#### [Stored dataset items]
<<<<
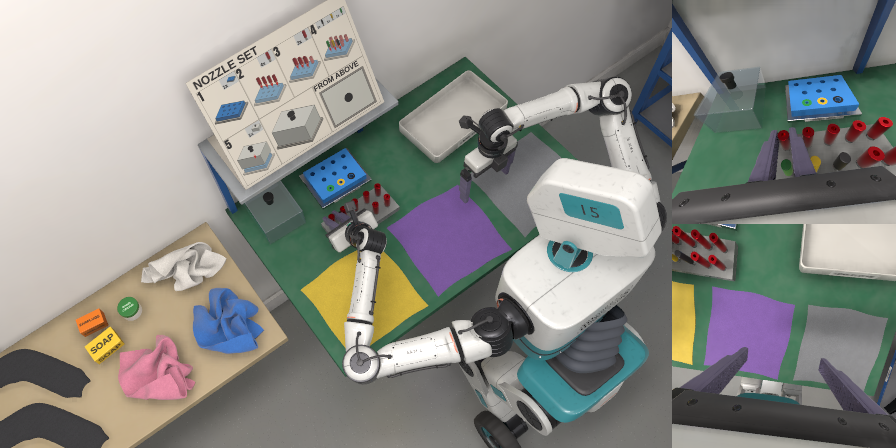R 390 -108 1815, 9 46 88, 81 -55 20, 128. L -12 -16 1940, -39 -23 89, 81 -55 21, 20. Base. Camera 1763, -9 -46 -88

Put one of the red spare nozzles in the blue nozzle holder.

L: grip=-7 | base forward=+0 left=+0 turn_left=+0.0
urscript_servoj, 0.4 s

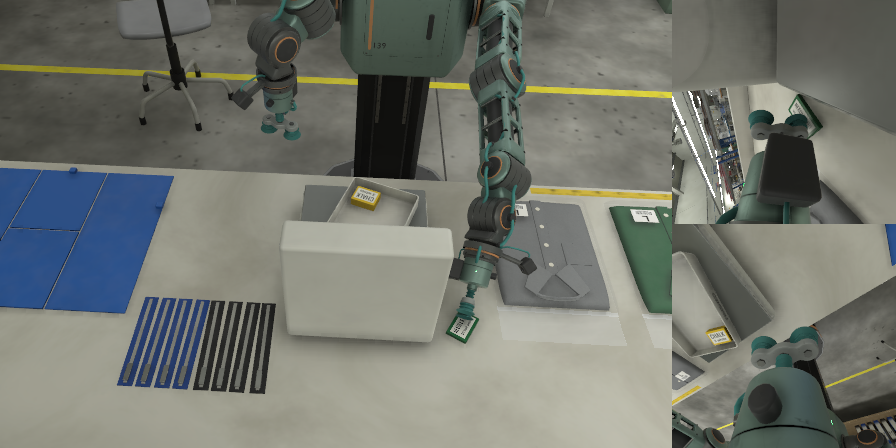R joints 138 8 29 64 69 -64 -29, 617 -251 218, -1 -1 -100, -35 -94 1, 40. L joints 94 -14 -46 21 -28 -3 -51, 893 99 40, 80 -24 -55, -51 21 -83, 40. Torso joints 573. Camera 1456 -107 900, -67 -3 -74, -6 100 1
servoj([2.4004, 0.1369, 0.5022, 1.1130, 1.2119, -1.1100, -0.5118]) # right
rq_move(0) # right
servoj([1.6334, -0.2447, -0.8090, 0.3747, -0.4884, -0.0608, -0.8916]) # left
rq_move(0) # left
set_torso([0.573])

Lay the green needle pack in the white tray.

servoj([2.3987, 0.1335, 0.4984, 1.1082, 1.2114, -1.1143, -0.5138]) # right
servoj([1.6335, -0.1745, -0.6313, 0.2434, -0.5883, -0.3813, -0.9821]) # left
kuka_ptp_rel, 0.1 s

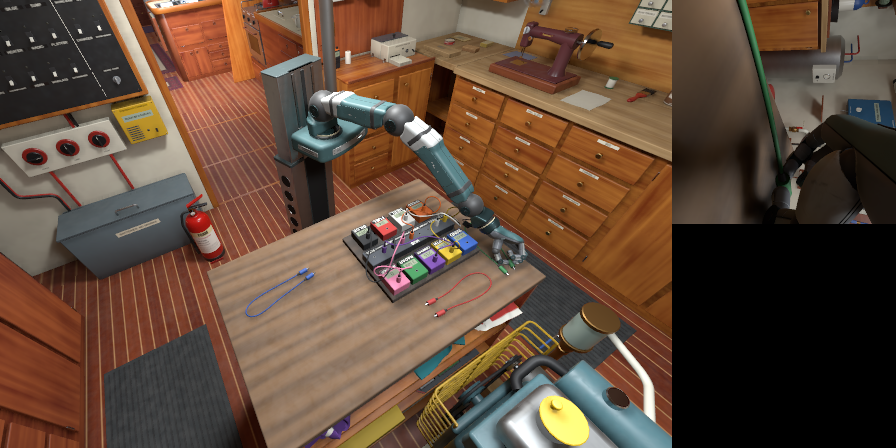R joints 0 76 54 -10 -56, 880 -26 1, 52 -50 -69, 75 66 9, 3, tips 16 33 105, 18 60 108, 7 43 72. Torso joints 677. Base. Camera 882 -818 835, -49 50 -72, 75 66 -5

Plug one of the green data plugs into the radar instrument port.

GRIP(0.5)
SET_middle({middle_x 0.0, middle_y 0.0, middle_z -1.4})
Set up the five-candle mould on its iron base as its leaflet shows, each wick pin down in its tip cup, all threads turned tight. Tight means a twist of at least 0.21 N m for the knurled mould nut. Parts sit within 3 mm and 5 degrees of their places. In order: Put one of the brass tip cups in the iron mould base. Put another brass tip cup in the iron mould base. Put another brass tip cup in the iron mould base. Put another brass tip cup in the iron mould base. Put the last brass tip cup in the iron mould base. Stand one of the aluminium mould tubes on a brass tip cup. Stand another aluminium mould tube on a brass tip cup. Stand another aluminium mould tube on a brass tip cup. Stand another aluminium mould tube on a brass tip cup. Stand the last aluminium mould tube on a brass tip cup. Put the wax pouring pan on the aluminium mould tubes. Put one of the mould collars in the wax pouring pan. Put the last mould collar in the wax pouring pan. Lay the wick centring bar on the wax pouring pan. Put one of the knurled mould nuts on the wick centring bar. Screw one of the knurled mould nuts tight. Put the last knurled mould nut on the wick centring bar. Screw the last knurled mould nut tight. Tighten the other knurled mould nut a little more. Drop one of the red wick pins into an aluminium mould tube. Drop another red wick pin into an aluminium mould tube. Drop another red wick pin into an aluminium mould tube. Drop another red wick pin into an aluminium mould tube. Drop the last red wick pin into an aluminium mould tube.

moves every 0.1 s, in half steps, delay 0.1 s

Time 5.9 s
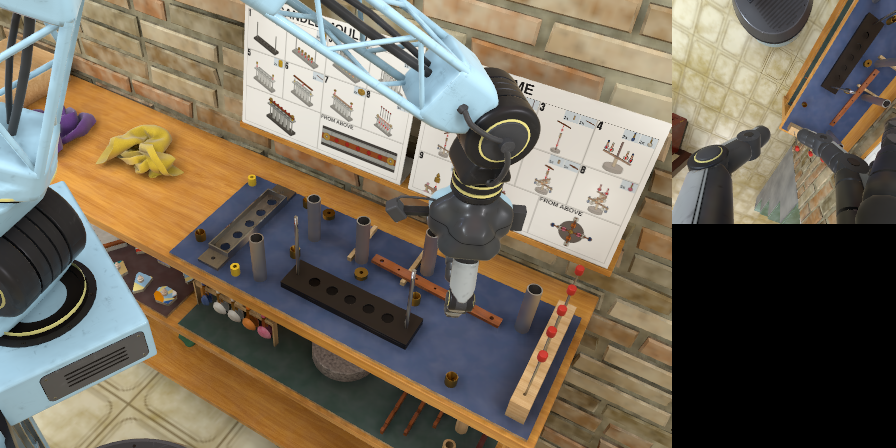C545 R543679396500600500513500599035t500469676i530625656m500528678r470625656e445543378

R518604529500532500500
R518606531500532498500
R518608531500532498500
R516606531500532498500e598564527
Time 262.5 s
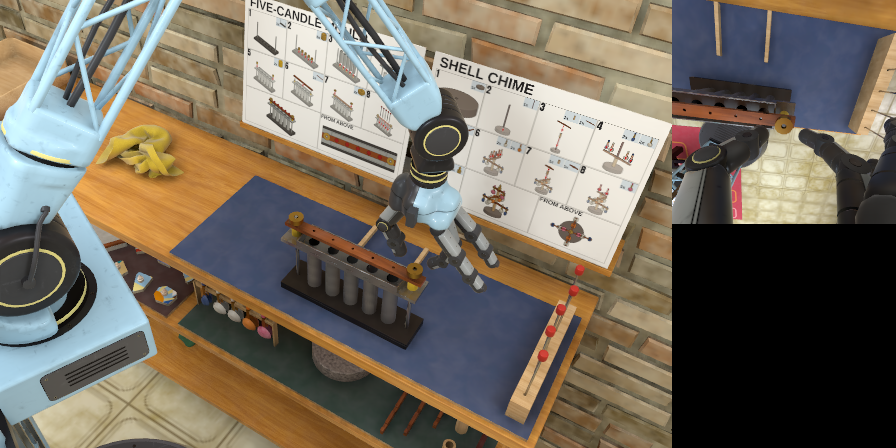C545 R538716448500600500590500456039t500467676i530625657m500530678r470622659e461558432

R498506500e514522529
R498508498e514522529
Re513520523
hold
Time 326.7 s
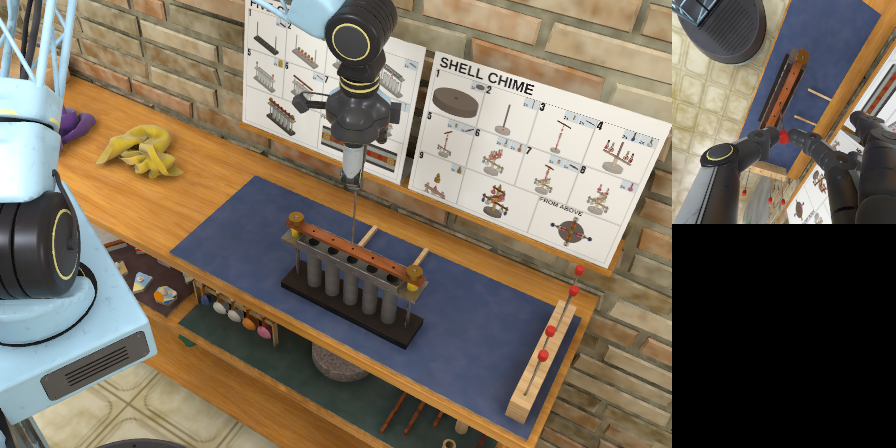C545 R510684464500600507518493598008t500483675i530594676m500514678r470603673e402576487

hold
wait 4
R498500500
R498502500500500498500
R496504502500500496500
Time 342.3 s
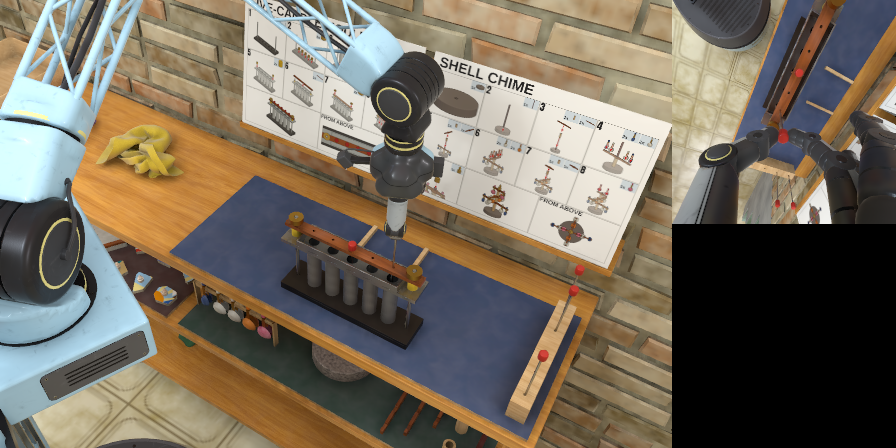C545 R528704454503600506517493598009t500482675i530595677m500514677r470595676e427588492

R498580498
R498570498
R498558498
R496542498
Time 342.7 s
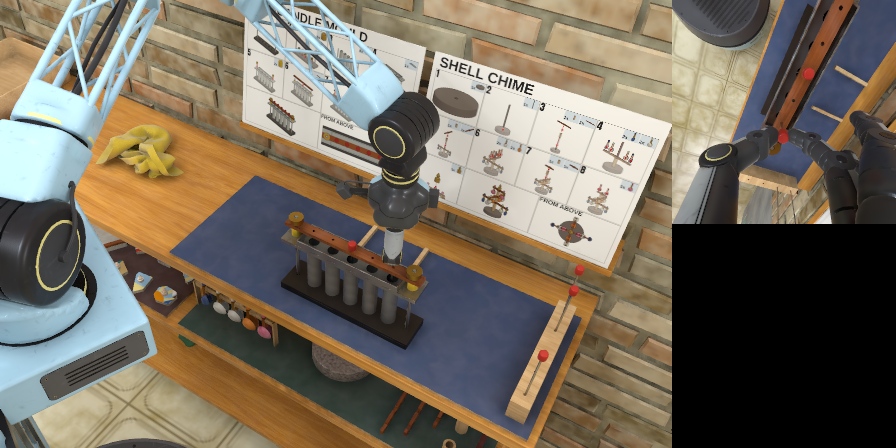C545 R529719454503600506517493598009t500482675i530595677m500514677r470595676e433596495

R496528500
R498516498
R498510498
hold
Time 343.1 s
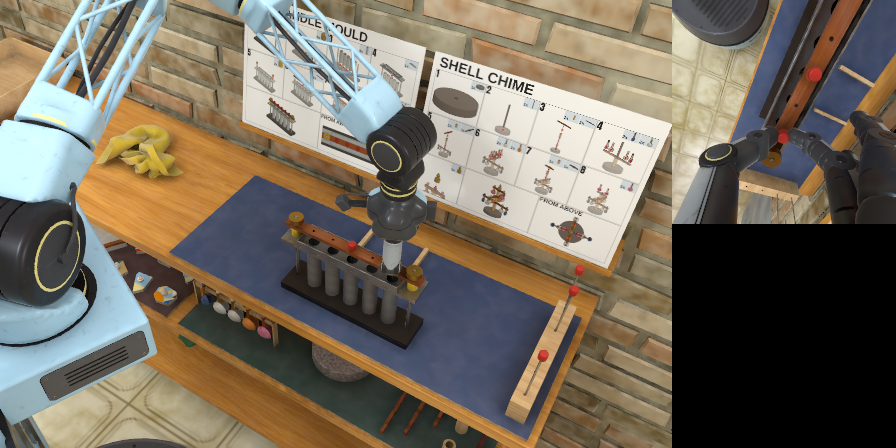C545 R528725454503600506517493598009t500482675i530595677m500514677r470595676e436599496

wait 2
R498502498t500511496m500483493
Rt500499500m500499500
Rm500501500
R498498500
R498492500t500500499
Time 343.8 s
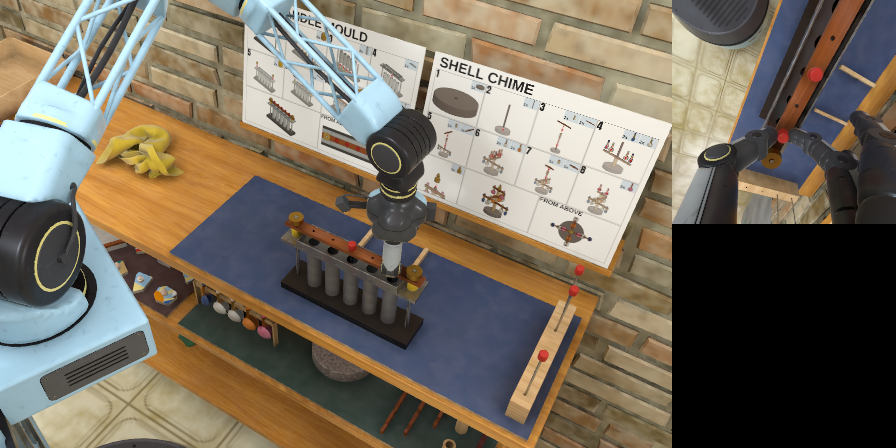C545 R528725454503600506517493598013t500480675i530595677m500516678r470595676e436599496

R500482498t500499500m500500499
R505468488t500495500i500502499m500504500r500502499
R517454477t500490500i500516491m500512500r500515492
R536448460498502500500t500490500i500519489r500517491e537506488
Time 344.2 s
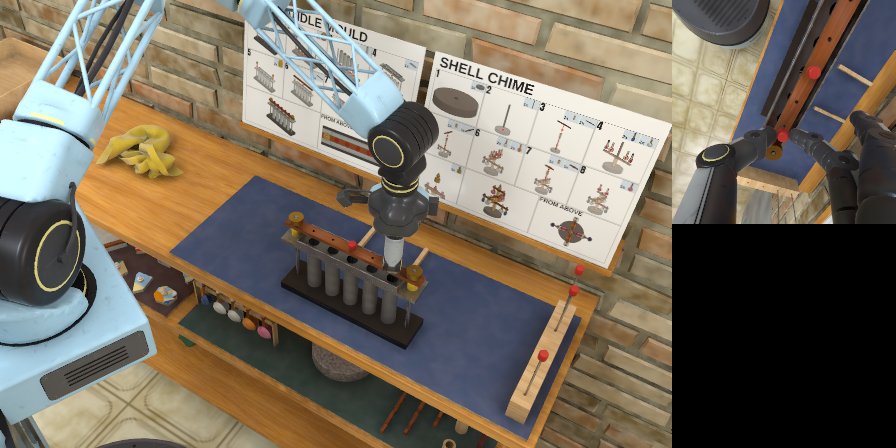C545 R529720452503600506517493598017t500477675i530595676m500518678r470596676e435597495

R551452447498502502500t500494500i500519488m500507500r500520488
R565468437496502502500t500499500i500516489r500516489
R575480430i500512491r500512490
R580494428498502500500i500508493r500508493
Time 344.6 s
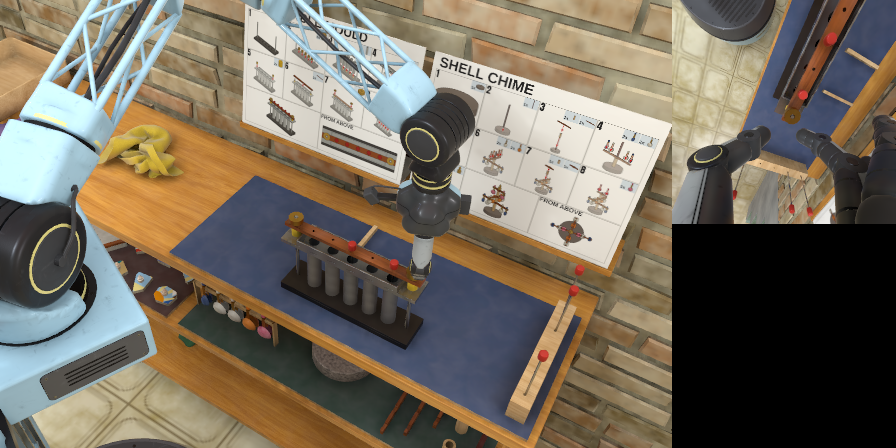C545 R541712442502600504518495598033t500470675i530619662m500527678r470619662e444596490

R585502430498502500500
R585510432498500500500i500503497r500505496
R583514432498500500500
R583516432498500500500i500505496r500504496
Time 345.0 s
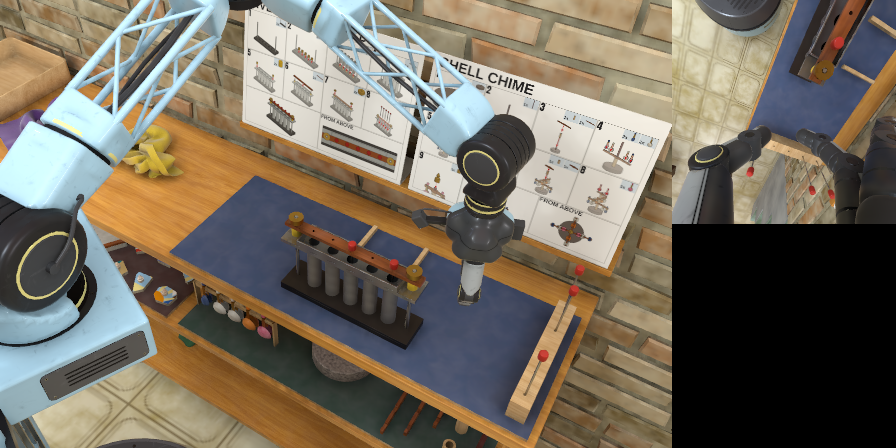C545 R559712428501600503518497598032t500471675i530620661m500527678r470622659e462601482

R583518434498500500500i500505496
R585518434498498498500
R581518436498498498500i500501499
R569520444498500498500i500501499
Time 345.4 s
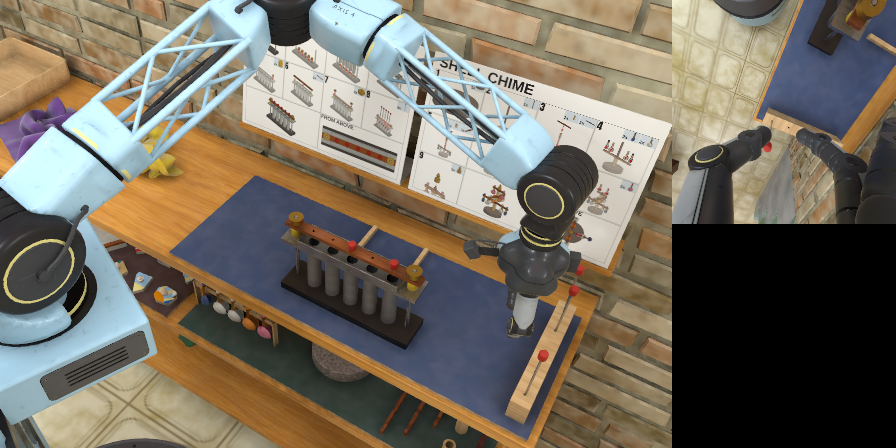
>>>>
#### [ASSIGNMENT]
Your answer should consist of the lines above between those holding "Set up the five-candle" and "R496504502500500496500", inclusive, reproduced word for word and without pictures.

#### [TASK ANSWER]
Set up the five-candle mould on its iron base as its leaflet shows, each wick pin down in its tip cup, all threads turned tight. Tight means a twist of at least 0.21 N m for the knurled mould nut. Parts sit within 3 mm and 5 degrees of their places. In order: Put one of the brass tip cups in the iron mould base. Put another brass tip cup in the iron mould base. Put another brass tip cup in the iron mould base. Put another brass tip cup in the iron mould base. Put the last brass tip cup in the iron mould base. Stand one of the aluminium mould tubes on a brass tip cup. Stand another aluminium mould tube on a brass tip cup. Stand another aluminium mould tube on a brass tip cup. Stand another aluminium mould tube on a brass tip cup. Stand the last aluminium mould tube on a brass tip cup. Put the wax pouring pan on the aluminium mould tubes. Put one of the mould collars in the wax pouring pan. Put the last mould collar in the wax pouring pan. Lay the wick centring bar on the wax pouring pan. Put one of the knurled mould nuts on the wick centring bar. Screw one of the knurled mould nuts tight. Put the last knurled mould nut on the wick centring bar. Screw the last knurled mould nut tight. Tighten the other knurled mould nut a little more. Drop one of the red wick pins into an aluminium mould tube. Drop another red wick pin into an aluminium mould tube. Drop another red wick pin into an aluminium mould tube. Drop another red wick pin into an aluminium mould tube. Drop the last red wick pin into an aluminium mould tube.

moves every 0.1 s, in half steps, delay 0.1 s

Time 5.9 s
C545 R543679396500600500513500599035t500469676i530625656m500528678r470625656e445543378

R518604529500532500500
R518606531500532498500
R518608531500532498500
R516606531500532498500e598564527
Time 262.5 s
C545 R538716448500600500590500456039t500467676i530625657m500530678r470622659e461558432

R498506500e514522529
R498508498e514522529
Re513520523
hold
Time 326.7 s
C545 R510684464500600507518493598008t500483675i530594676m500514678r470603673e402576487

hold
wait 4
R498500500
R498502500500500498500
R496504502500500496500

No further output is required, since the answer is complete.